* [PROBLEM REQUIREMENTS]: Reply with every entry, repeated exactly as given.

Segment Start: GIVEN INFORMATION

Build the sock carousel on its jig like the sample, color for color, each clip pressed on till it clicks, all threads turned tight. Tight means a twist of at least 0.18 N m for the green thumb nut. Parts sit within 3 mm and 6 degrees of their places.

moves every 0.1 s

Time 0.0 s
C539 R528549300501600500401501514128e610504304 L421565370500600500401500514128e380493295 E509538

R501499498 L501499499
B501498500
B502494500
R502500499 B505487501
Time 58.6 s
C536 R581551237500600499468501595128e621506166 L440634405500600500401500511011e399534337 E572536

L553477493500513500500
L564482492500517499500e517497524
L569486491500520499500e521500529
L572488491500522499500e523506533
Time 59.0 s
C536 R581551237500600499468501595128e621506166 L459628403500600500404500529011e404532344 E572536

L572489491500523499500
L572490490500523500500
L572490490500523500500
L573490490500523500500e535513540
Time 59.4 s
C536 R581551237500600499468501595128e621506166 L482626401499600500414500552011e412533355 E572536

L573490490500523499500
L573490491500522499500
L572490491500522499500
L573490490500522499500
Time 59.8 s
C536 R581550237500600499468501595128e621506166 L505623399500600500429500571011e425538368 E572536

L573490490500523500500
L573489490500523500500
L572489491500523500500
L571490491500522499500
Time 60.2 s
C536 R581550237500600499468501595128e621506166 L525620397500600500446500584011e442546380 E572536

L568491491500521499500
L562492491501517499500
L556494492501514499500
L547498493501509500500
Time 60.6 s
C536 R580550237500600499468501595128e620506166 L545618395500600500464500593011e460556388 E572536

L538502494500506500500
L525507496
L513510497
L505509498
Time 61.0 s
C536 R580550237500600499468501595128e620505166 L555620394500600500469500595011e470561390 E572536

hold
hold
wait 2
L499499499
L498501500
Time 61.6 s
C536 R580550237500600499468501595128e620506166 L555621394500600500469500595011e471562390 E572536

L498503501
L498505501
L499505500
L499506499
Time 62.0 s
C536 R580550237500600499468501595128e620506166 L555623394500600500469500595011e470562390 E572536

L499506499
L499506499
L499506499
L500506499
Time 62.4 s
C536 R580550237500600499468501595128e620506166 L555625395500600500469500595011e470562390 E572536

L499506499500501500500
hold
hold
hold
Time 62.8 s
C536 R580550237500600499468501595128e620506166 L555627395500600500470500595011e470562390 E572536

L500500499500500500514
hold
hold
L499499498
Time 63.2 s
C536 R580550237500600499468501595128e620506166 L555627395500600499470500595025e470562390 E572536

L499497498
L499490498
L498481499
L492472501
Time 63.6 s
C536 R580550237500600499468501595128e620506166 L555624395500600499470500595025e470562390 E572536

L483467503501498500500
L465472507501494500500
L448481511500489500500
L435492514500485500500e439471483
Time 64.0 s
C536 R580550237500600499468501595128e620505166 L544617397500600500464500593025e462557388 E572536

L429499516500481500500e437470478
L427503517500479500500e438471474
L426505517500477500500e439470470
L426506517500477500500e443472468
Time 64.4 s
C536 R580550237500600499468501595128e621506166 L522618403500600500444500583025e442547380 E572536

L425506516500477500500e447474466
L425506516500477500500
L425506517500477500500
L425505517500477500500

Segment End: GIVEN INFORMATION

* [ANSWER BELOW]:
Build the sock carousel on its jig like the sample, color for color, each clip pressed on till it clicks, all threads turned tight. Tight means a twist of at least 0.18 N m for the green thumb nut. Parts sit within 3 mm and 6 degrees of their places.

moves every 0.1 s

Time 0.0 s
C539 R528549300501600500401501514128e610504304 L421565370500600500401500514128e380493295 E509538

R501499498 L501499499
B501498500
B502494500
R502500499 B505487501
Time 58.6 s
C536 R581551237500600499468501595128e621506166 L440634405500600500401500511011e399534337 E572536

L553477493500513500500
L564482492500517499500e517497524
L569486491500520499500e521500529
L572488491500522499500e523506533
Time 59.0 s
C536 R581551237500600499468501595128e621506166 L459628403500600500404500529011e404532344 E572536

L572489491500523499500
L572490490500523500500
L572490490500523500500
L573490490500523500500e535513540
Time 59.4 s
C536 R581551237500600499468501595128e621506166 L482626401499600500414500552011e412533355 E572536

L573490490500523499500
L573490491500522499500
L572490491500522499500
L573490490500522499500
Time 59.8 s
C536 R581550237500600499468501595128e621506166 L505623399500600500429500571011e425538368 E572536

L573490490500523500500
L573489490500523500500
L572489491500523500500
L571490491500522499500
Time 60.2 s
C536 R581550237500600499468501595128e621506166 L525620397500600500446500584011e442546380 E572536

L568491491500521499500
L562492491501517499500
L556494492501514499500
L547498493501509500500
Time 60.6 s
C536 R580550237500600499468501595128e620506166 L545618395500600500464500593011e460556388 E572536

L538502494500506500500
L525507496
L513510497
L505509498
Time 61.0 s
C536 R580550237500600499468501595128e620505166 L555620394500600500469500595011e470561390 E572536

hold
hold
wait 2
L499499499
L498501500
Time 61.6 s
C536 R580550237500600499468501595128e620506166 L555621394500600500469500595011e471562390 E572536

L498503501
L498505501
L499505500
L499506499
Time 62.0 s
C536 R580550237500600499468501595128e620506166 L555623394500600500469500595011e470562390 E572536

L499506499
L499506499
L499506499
L500506499
Time 62.4 s
C536 R580550237500600499468501595128e620506166 L555625395500600500469500595011e470562390 E572536

L499506499500501500500
hold
hold
hold
Time 62.8 s
C536 R580550237500600499468501595128e620506166 L555627395500600500470500595011e470562390 E572536

L500500499500500500514
hold
hold
L499499498
Time 63.2 s
C536 R580550237500600499468501595128e620506166 L555627395500600499470500595025e470562390 E572536

L499497498
L499490498
L498481499
L492472501
Time 63.6 s
C536 R580550237500600499468501595128e620506166 L555624395500600499470500595025e470562390 E572536

L483467503501498500500
L465472507501494500500
L448481511500489500500
L435492514500485500500e439471483
Time 64.0 s
C536 R580550237500600499468501595128e620505166 L544617397500600500464500593025e462557388 E572536

L429499516500481500500e437470478
L427503517500479500500e438471474
L426505517500477500500e439470470
L426506517500477500500e443472468
Time 64.4 s
C536 R580550237500600499468501595128e621506166 L522618403500600500444500583025e442547380 E572536

L425506516500477500500e447474466
L425506516500477500500
L425506517500477500500
L425505517500477500500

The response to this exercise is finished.